Fix race in slow start test

There was a race in the slow start test where we could release a build prior to it entering a waiting state which is a noop. Then the build enters a waiting state and we never release it. Fix this by waiting until the build is in a waiting state prior to releasing the build which ensures we are in a state that release() can transition out of. Change-Id: I04aa0b82e59373f23d86a64dc74e3201d4fd48f1 Co-Authored-By: Clark Boylan <clark.boylan@gmail.com>
2018-06-06 10:07:43 -07:00 · 2018-06-06 10:07:43 -07:00 · 571e2e46e6
parent ab07e1e9bc
commit 571e2e46e6
2 changed files with 39 additions and 2 deletions
--- a/tests/unit/test_executor.py
+++ b/tests/unit/test_executor.py
@ -22,7 +22,7 @@ from unittest import mock
 import zuul.executor.server
 import zuul.model

-from tests.base import ZuulTestCase, simple_layout
+from tests.base import ZuulTestCase, simple_layout, iterate_timeout


 class TestExecutorRepos(ZuulTestCase):
@ -498,6 +498,19 @@ class TestGovernor(ZuulTestCase):
            self.log.debug("Build %s complete", build)

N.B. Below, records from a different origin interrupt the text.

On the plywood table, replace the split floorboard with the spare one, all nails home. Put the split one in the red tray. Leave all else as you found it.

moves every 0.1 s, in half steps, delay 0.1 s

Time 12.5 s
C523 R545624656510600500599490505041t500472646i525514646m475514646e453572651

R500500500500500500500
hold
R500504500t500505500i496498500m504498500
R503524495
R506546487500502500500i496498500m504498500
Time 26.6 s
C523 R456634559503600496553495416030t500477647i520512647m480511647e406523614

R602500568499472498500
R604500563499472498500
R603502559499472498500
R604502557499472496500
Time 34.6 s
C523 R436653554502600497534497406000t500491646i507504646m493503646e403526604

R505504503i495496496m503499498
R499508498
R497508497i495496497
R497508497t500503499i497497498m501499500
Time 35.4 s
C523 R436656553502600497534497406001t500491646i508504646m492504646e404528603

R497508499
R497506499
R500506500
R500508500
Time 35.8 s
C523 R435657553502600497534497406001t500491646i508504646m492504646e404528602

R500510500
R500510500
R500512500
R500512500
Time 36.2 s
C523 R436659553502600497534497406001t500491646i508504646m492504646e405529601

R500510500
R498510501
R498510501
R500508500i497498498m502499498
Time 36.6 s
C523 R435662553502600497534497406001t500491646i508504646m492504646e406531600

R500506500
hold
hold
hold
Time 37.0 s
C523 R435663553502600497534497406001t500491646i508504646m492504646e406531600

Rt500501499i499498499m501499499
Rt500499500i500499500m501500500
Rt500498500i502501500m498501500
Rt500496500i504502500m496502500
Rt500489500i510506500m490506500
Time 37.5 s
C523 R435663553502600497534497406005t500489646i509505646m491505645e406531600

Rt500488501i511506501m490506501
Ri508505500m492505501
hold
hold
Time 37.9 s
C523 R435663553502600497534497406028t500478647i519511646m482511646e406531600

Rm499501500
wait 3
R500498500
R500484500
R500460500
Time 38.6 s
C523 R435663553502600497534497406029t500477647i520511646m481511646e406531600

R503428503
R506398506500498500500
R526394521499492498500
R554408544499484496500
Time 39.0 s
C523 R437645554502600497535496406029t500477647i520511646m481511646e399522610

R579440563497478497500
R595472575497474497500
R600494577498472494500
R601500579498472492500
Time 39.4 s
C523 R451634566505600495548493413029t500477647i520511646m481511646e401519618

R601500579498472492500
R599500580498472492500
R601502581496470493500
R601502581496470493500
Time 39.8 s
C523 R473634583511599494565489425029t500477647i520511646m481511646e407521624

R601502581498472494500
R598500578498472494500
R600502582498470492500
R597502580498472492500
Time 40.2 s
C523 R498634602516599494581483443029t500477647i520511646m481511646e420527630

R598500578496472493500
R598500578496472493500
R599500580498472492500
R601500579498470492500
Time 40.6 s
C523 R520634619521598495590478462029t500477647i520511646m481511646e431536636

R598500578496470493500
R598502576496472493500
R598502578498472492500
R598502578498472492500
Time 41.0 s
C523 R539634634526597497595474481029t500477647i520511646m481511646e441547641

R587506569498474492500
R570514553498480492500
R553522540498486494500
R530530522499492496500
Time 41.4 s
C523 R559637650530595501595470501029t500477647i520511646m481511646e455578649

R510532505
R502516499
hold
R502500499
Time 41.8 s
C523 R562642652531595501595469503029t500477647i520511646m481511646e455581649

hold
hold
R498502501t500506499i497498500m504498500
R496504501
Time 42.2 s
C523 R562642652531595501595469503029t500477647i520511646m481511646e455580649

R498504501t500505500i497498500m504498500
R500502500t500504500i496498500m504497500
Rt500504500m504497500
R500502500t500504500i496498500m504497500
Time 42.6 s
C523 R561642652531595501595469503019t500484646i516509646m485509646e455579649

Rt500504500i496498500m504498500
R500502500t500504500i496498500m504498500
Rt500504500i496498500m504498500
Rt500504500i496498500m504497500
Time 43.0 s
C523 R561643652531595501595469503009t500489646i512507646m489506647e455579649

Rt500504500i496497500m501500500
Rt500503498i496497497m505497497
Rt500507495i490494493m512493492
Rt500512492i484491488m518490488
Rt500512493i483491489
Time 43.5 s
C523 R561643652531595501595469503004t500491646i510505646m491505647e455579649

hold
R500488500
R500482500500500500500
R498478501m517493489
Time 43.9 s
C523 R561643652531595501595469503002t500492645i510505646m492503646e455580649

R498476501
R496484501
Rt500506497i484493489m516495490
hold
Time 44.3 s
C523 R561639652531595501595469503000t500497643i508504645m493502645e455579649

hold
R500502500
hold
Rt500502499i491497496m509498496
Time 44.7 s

    def test_slow_start(self):
+        # Note: This test relies on the fact that manageLoad is only
+        # run at specific points.  Several times in the test we check
+        # that manageLoad has disabled or enabled job acceptance based
+        # on the number of "starting" jobs.  Some of those jobs may
+        # have actually moved past the "starting" phase and are
+        # actually "running".  But because manageLoad hasn't run
+        # again, it still uses the old values.  Keep this in mind when
+        # double checking its calculations.
+        #
+        # Disable the periodic governor runs to make sure they don't
+        # interefere (only possible if the test runs longer than 10
+        # seconds).
+        self.executor_server.governor_stop_event.set()
        self.executor_server.hold_jobs_in_build = True
        self.executor_server.max_starting_builds = 1
        self.executor_server.min_starting_builds = 1
@ -513,12 +526,33 @@ class TestGovernor(ZuulTestCase):
        self.assertEqual(len(self.executor_server.job_workers), 1)
        # Allow enough starting builds for the test to complete.
        self.executor_server.max_starting_builds = 3
+        # We must wait for build1 to enter a waiting state otherwise
+        # the subsequent release() is a noop and the build is never
+        # released.  We don't use waitUntilSettled as that requires
+        # the other two builds to start which can't happen while we
+        # don't accept jobs.
+        for x in iterate_timeout(30, "build1 is waiting"):
+            if build1.waiting:
+                break
        build1.release()
        self.waitForWorkerCompletion(build1)
        self.executor_server.manageLoad()
+        # This manageLoad call has determined that there are 0 workers
+        # running, so our full complement of 3 starting builds is
+        # available.  It will re-register for work and pick up the
+        # next two jobs.

        self.waitForExecutorBuild('test2')
        self.waitForExecutorBuild('test3')
+        # When each of these jobs started, they caused manageLoad to
+        # be called, the second invocation calculated that there were
+        # 2 workers running, so our starting build limit was reduced
+        # to 1.  Usually it will calculate that there are 2 starting
+        # builds, but theoretically it could count only 1 if the first
+        # build manages to leave the starting phase before the second
+        # build starts.  It should always count the second build as
+        # starting.  As long as at least one build is still in the
+        # starting phase, this will exceed the limit and unregister.
        self.assertFalse(self.executor_server.accepting_work)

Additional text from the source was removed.